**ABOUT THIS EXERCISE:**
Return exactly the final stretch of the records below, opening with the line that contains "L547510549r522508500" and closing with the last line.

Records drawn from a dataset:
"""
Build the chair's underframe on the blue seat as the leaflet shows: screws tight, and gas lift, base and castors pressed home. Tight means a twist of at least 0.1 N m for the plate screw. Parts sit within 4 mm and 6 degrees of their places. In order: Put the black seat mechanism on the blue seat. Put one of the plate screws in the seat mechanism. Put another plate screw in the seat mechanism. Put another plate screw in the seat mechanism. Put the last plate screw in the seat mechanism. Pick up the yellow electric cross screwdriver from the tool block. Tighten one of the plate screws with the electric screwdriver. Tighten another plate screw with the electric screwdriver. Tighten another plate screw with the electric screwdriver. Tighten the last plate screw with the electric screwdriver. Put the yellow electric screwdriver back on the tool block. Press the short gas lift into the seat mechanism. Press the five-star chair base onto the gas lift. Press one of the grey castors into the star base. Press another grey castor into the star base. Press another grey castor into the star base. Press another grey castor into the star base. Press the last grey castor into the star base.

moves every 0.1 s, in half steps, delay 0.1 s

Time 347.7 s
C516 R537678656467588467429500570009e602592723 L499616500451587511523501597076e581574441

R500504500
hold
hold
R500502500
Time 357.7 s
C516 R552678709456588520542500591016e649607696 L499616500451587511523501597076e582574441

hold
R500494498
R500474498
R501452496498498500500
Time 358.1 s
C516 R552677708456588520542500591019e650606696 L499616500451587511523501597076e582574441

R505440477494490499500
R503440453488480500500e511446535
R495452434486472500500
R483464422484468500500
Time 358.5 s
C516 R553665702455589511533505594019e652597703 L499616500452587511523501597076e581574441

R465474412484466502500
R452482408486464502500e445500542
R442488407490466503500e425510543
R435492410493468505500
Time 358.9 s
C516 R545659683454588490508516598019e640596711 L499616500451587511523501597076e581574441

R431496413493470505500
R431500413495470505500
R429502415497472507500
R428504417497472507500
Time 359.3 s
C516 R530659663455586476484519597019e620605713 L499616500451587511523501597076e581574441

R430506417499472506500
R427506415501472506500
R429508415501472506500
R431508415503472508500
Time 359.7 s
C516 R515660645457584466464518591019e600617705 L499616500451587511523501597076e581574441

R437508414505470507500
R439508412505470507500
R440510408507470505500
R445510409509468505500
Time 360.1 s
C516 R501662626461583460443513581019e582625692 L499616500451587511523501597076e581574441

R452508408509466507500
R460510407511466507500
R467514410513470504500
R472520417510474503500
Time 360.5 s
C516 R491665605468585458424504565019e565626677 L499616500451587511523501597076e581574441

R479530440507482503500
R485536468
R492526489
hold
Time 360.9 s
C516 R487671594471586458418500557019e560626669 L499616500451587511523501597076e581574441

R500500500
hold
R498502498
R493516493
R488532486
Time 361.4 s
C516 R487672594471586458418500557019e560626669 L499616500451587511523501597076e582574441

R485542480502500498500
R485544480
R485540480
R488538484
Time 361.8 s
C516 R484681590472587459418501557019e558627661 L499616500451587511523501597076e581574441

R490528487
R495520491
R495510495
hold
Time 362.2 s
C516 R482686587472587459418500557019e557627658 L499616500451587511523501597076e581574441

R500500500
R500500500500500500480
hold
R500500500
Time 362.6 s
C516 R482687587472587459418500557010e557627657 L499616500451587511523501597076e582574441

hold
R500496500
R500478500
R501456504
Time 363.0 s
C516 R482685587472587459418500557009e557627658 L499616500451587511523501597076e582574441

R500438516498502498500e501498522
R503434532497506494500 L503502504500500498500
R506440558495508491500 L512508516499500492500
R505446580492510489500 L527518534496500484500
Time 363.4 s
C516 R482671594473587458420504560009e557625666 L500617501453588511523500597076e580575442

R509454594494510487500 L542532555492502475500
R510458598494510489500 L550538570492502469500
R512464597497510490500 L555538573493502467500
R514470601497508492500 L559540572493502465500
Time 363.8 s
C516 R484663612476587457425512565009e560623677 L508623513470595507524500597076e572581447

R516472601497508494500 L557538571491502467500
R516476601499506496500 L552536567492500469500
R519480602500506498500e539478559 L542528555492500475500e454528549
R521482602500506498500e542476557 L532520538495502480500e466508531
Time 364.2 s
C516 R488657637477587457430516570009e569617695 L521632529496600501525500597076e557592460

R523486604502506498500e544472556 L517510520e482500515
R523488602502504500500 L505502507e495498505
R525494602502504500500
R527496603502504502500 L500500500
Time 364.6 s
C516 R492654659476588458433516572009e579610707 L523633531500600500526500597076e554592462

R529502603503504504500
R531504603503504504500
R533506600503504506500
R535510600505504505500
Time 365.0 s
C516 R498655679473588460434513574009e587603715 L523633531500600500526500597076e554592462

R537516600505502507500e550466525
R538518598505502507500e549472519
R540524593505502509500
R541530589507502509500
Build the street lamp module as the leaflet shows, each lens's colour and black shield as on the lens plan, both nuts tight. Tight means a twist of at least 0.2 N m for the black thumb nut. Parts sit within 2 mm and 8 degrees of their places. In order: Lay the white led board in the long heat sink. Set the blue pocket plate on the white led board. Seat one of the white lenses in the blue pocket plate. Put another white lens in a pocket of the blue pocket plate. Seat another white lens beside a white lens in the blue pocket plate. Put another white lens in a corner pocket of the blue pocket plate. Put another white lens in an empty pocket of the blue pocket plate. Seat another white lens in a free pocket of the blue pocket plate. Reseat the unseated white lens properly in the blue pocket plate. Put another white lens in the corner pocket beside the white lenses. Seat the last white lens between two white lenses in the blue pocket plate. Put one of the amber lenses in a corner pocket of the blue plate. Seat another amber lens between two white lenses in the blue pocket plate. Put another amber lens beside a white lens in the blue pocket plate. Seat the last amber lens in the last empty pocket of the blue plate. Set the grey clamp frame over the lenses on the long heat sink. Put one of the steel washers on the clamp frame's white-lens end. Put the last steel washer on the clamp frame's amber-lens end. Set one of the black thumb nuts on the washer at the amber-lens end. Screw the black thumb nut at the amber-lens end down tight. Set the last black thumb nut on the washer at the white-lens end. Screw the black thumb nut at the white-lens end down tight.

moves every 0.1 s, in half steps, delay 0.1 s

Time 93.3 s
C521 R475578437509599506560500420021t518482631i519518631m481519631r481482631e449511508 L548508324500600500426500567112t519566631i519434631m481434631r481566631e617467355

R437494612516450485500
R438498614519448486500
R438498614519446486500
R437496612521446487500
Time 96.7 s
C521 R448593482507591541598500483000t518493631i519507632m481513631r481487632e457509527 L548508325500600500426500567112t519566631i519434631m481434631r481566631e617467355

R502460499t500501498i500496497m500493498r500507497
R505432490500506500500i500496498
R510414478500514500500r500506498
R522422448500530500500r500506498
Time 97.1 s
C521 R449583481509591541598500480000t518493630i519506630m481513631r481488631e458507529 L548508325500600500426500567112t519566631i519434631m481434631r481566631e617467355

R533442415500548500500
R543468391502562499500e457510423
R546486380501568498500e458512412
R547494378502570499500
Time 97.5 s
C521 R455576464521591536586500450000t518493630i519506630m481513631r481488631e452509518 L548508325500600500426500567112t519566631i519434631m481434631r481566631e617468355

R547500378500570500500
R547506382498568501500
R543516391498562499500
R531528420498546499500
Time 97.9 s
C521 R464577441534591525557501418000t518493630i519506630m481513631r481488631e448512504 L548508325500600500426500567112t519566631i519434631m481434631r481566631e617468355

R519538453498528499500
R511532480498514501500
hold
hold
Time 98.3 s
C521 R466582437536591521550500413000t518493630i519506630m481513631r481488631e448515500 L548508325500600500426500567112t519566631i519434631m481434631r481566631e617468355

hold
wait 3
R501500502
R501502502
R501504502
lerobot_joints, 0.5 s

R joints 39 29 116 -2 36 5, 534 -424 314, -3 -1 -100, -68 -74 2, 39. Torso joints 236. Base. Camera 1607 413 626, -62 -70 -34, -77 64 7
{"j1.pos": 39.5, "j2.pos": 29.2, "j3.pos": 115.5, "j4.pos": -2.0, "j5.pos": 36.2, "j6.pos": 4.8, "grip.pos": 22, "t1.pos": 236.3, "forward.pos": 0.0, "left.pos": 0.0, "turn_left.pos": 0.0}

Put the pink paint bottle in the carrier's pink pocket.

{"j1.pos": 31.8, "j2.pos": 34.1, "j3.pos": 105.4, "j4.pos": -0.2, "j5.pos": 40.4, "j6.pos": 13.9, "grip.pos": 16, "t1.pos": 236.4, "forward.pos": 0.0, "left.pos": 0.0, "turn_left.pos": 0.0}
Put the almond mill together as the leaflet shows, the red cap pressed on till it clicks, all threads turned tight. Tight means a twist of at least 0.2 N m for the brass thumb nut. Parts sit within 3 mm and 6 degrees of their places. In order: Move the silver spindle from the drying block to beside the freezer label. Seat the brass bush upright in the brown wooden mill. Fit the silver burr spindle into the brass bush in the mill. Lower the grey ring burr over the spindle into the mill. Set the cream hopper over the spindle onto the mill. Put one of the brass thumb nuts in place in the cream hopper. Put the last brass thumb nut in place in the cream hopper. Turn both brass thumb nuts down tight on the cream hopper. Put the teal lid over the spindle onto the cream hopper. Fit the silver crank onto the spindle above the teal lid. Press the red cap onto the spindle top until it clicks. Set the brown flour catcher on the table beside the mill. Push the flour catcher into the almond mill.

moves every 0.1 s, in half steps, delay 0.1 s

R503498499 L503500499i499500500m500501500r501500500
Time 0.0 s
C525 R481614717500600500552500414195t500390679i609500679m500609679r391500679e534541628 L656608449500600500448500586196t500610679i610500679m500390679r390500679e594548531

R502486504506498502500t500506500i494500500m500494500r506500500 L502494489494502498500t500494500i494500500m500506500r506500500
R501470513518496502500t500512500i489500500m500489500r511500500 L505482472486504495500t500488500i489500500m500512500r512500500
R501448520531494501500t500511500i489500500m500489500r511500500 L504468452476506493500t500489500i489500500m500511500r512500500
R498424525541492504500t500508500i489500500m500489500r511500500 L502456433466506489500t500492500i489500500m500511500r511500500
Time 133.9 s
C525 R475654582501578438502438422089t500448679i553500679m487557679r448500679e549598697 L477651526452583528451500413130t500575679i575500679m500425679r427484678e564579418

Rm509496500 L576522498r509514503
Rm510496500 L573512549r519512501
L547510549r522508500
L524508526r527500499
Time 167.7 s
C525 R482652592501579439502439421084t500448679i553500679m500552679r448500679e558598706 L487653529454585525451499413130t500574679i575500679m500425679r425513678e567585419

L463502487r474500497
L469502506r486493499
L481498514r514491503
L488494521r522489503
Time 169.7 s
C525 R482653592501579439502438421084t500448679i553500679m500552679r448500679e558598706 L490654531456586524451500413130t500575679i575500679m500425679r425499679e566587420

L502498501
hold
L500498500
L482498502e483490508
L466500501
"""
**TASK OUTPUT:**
L547510549r522508500
L524508526r527500499
Time 167.7 s
C525 R482652592501579439502439421084t500448679i553500679m500552679r448500679e558598706 L487653529454585525451499413130t500574679i575500679m500425679r425513678e567585419

L463502487r474500497
L469502506r486493499
L481498514r514491503
L488494521r522489503
Time 169.7 s
C525 R482653592501579439502438421084t500448679i553500679m500552679r448500679e558598706 L490654531456586524451500413130t500575679i575500679m500425679r425499679e566587420

L502498501
hold
L500498500
L482498502e483490508
L466500501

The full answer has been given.